La torre campanaria, in particolare, è un capolavoro che incarna la visione di Zimbalo. La sua forma slanciata e la ricchezza dei dettagli scultorei creano un effetto visivo potente, attirando l'attenzione e celebrando la fede. L’architettura del Duomo riflette non solo le capacità tecniche di Zimbalo, ma anche il suo profondo legame con la comunità locale.

Oltre il Duomo: Progetti Palaziali e Sculture Civiche

L'influenza di Zimbalo si estese ben oltre i confini del Duomo. Fu incaricato di progettare parti della facciata della Basilica di Santa Croce e contribuì in modo significativo al Palazzo Celestine, un esempio straordinario di fusione tra Rinascimento e Barocco.
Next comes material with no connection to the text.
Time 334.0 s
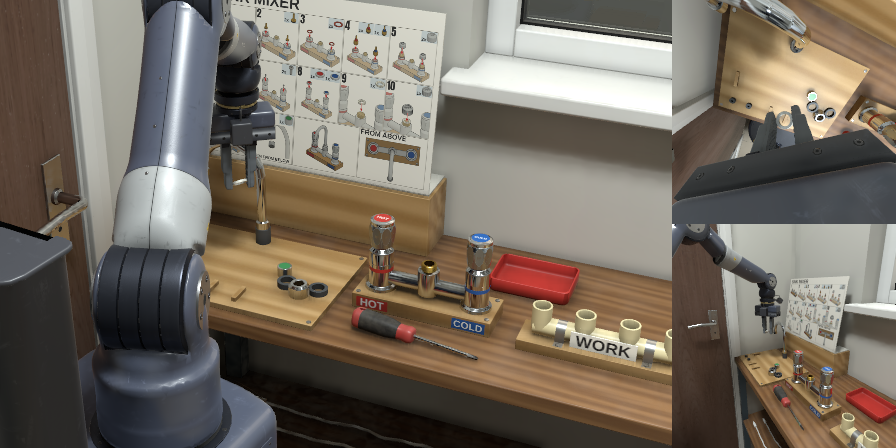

Il suo lavoro scultoreo non fu limitato a progetti grandiosi; scolpì anche la colonna di Sant'Oronzo, un santo patrono venerato di Lecce, dimostrando la sua versatilità in diverse scale e soggetti.

La colonna di Sant’Oronzo è particolarmente degna di nota per la sua composizione dinamica e i volti espressivi. Zimbalo ha sapientemente catturato la solennità del santo, ma allo stesso tempo ha comunicato un senso di movimento e potenza. Questo riflette una tendenza più ampia nella scultura barocca – uno spostamento dalla rappresentazione statica e idealizzata verso scene più emotivamente cariche e narrative.

Un’Eredità Forgiata nel Sud Italia

Il lavoro di Lo Zingarello rappresenta un collegamento cruciale tra le tradizioni artistiche di Firenze e Roma e lo stile regionale unico che fiorì a Lecce. Ha abbracciato la dinamicità drammatica e l'intensità emotiva del Barocco, pur radicando le sue creazioni nella tradizione locale – incorporando elementi dell’arte popolare e delle immagini popolari nei suoi progetti. Suo figlio Francesco continuò questa eredità, assicurando che lo spirito artistico della famiglia rimanesse vibrante per le generazioni a venire.

Le contribuzioni di Zimbalo non sono solo estetiche; sono integrate nella comprensione dell'identità culturale di Lecce. Le sue sculture e i suoi progetti architettonici continuano a ispirare ammirazione e stupore, offrendo un collegamento tangibile a un artista straordinario e a un momento cruciale nella storia dell’arte italiana.